Os EUA, que já tiveram ambições semelhantes, coligaram-se com os británicos nos anos cincuenta. Deixo ao leitor a tarefa de julgar se o prazo estabelecido pelo autor de este relatório ao Conselho de Ministros británico em 1956 estava ou não correto:
«Within a generation from now English could be a world language —that is to say, a universal second language in those countries in which it is not already the native or primary tongue. The tide is still running in its favour, but with slackening force… it is important that its expansion should take place mainly under Commonwealth and United States auspices». [Trad.: «Dentro duma geração, o inglês poderá tornar-se uma língua mundial — ou seja, um segundo idioma universal nos países onde já não seja a língua materna ou principal.
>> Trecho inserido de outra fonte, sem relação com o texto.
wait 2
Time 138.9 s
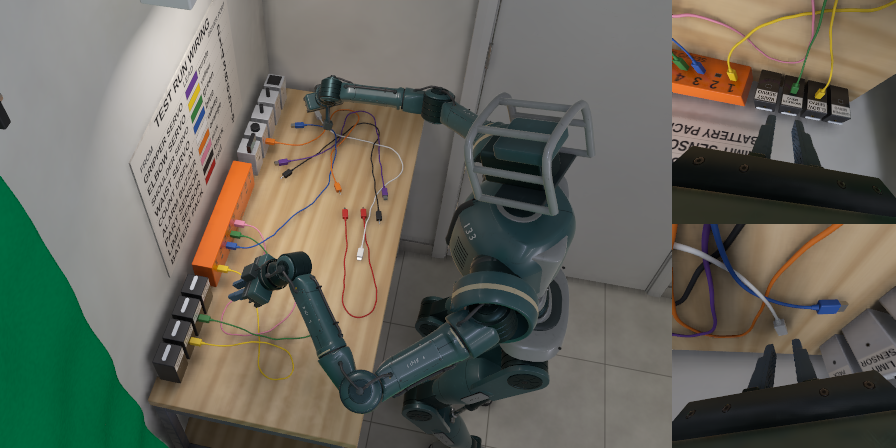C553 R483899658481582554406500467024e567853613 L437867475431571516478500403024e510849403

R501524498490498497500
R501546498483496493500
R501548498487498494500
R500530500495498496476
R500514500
A maré continua a correr a seu favor, mas com força decrescente… É importante que a sua expansão ocorra principalmente sob os auspícios da Commonwealth e dos Estados Unidos».]
Os «auspícios» passaram por criar uma nova disciplina académica — a Linguística Aplicada — na Universidade de Edimburgo, formar professores para ensinar a língua, abrir centros de ensino nos países alvo da sua política neocolonial, impor o inglês nas instituições internacionais e obrigar os países a comunicarem apenas em inglês em troca de empréstimos. O Banco Mundial (ainda hoje) «recomenda» que o inglês seja a primeira língua no sistema educativo e que se afastem as línguas vernáculas como parte das «reformas» para o desenvolvimento dos países que recebem financiamento. E assim se construiu um longo processo, sustentado por uma chuva de milhares de milhões de dólares.
A vassalagem europeia aos interesses dos EUA é a prova do sucesso da estratégia anglo-saxã. As línguas resistem sozinhas às influências de culturas estrangeiras, mas não por muito tempo. Se um Estado é forte e quer, as línguas que competem com a sua desaparecem, mais cedo ou mais tarde. Pelo contrário, as línguas resistem e expandem-se se os Estados investirem nelas. Sempre foi assim ao longo da história, e não será o voluntarismo que mudará esse facto. A defesa de uma língua exige ação estatal, um plano a longo prazo e um orçamento suficiente e constante.
Se queremos que a língua galega sobreviva ao seu potencial declínio, afastemos a ingenuidade de acreditar em competições linguísticas em «mercados de línguas» e concentremos a nossa ação onde é necessária: nos recursos do Estado.